For companies, responding to security breaches increasingly requires multiple kinds of expertise, from product and engineering to legal and communications. Companies that get their responses right increase their resilience and can strengthen trust with customers. Yet too often, incident response occurs in silos, with infosec teams, corporate counsel, and external relations out of sync on decisions ranging from attribution to risk communications.
On March 15, 2022, CLTC hosted a panel of industry insiders offering a peek under the hood on breaches and how organizations respond to them, with a focus on how the “state of the art” for incident response is evolving, and what breach notification regulations on the horizon will mean for organizations.
The panel included Roselene Gomes, Director of Cyber and Intelligence Solutions for Mastercard; Scott Lindlaw, a Managing Director in the Washington, DC office of Sard Verbinnen & Co. and co-head of the firm’s Cybersecurity and Data Privacy practice; and Marci Rozen, Senior Legal Director in the Washington, D.C. office of ZwillGen PLLC, specializing in cybersecurity and privacy.
The panel was moderated by Will Cooper, who graduated Berkeley Law in 2011, and is now a vice president of litigation and compliance at Fortinet, an S&P 500 cybersecurity company. Cooper noted that the panel’s inclusion of professionals from the legal and communications side represents the reality in how firms tend to respond to breaches. “In any breach response situation, you’re always going to have a lot of collaboration and coordination among various functional groups,” Cooper noted. “Here we’ve got the legal side with Marci, the product and engineering side with Rose, and the communications side with Scott. Sometimes the decisive factor in an organization’s success in responding to a breach is how that communication and collaboration across the functional group play out.”

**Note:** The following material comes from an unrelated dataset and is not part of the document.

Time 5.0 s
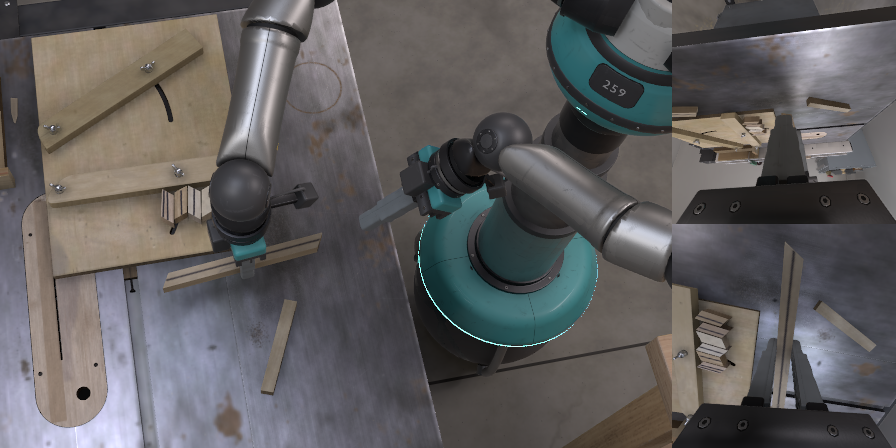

Roselene Gomes noted that the nature of firms’ response has changed as the range of threats has expanded. “Historically, cybersecurity has been a defensive game: the when, where, and how was determined by the attacker,” she said. “Today, we have to go a step further and protect customer data, and that requires a proactive stance to be taken by the organization. That’s where my role comes in: managing those conversations with our B2B customers to help them make sure that cybersecurity and fraud are top of mind.”
Marci Rozen explained that her role is to serve as a “breach coach,” guiding clients through challenges like engaging forensic specialists, managing internal and external communications, and analyzing legal notification obligations. “The very first thing I’m thinking about when an incident comes in is how risky the incident is, from a legal perspective, and whether the client has done anything to either mitigate that risk or heighten that risk,” she explained.
Scott Lindlaw agreed that data breaches are cross-disciplinary events, explaining that his role is to help firms communicate to the public and instill a sense of trust. “A lot of companies think of this as just a legal event or a technical event, but the real issue from our lane is that the goodwill and trust that companies have built up over years or decades can just evaporate in a second.”